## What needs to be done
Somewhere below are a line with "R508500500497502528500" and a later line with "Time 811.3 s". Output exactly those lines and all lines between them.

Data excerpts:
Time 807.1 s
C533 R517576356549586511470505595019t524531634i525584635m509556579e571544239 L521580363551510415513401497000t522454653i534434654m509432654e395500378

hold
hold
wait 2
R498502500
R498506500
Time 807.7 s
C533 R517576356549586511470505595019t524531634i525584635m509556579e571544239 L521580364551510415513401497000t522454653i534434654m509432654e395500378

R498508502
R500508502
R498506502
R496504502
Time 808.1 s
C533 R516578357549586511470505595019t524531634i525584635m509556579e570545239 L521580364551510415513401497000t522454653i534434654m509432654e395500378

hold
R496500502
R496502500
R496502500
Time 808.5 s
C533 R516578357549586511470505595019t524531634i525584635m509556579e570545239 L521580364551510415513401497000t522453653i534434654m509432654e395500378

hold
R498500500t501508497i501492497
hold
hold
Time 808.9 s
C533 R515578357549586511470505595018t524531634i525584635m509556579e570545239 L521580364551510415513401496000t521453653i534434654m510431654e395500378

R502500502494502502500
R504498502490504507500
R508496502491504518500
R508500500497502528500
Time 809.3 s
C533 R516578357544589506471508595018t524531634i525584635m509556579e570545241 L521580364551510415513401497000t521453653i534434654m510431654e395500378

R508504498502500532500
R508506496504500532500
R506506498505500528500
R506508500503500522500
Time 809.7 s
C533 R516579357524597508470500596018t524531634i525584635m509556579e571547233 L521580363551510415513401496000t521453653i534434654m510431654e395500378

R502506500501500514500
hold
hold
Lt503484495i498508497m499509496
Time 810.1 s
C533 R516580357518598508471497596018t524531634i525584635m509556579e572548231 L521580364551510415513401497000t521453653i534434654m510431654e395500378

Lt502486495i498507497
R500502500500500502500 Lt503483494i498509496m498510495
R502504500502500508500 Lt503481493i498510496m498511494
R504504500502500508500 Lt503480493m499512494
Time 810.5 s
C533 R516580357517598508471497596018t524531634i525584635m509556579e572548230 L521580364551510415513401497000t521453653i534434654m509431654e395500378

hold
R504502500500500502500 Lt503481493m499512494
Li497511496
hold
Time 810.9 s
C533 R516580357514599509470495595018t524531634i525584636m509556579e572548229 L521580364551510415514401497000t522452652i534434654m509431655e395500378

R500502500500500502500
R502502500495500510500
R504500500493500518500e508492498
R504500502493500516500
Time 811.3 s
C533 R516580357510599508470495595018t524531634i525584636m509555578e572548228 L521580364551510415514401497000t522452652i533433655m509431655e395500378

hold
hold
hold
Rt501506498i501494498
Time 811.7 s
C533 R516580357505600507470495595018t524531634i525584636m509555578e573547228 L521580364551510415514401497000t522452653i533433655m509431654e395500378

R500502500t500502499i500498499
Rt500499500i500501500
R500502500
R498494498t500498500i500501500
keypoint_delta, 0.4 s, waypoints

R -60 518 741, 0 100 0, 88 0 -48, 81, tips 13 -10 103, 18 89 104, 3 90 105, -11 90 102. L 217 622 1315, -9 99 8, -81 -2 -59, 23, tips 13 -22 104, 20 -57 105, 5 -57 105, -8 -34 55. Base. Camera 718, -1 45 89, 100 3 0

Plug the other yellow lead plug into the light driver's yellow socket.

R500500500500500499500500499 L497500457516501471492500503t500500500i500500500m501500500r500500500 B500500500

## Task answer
R508500500497502528500
Time 809.3 s
C533 R516578357544589506471508595018t524531634i525584635m509556579e570545241 L521580364551510415513401497000t521453653i534434654m510431654e395500378

R508504498502500532500
R508506496504500532500
R506506498505500528500
R506508500503500522500
Time 809.7 s
C533 R516579357524597508470500596018t524531634i525584635m509556579e571547233 L521580363551510415513401496000t521453653i534434654m510431654e395500378

R502506500501500514500
hold
hold
Lt503484495i498508497m499509496
Time 810.1 s
C533 R516580357518598508471497596018t524531634i525584635m509556579e572548231 L521580364551510415513401497000t521453653i534434654m510431654e395500378

Lt502486495i498507497
R500502500500500502500 Lt503483494i498509496m498510495
R502504500502500508500 Lt503481493i498510496m498511494
R504504500502500508500 Lt503480493m499512494
Time 810.5 s
C533 R516580357517598508471497596018t524531634i525584635m509556579e572548230 L521580364551510415513401497000t521453653i534434654m509431654e395500378

hold
R504502500500500502500 Lt503481493m499512494
Li497511496
hold
Time 810.9 s
C533 R516580357514599509470495595018t524531634i525584636m509556579e572548229 L521580364551510415514401497000t522452652i534434654m509431655e395500378

R500502500500500502500
R502502500495500510500
R504500500493500518500e508492498
R504500502493500516500
Time 811.3 s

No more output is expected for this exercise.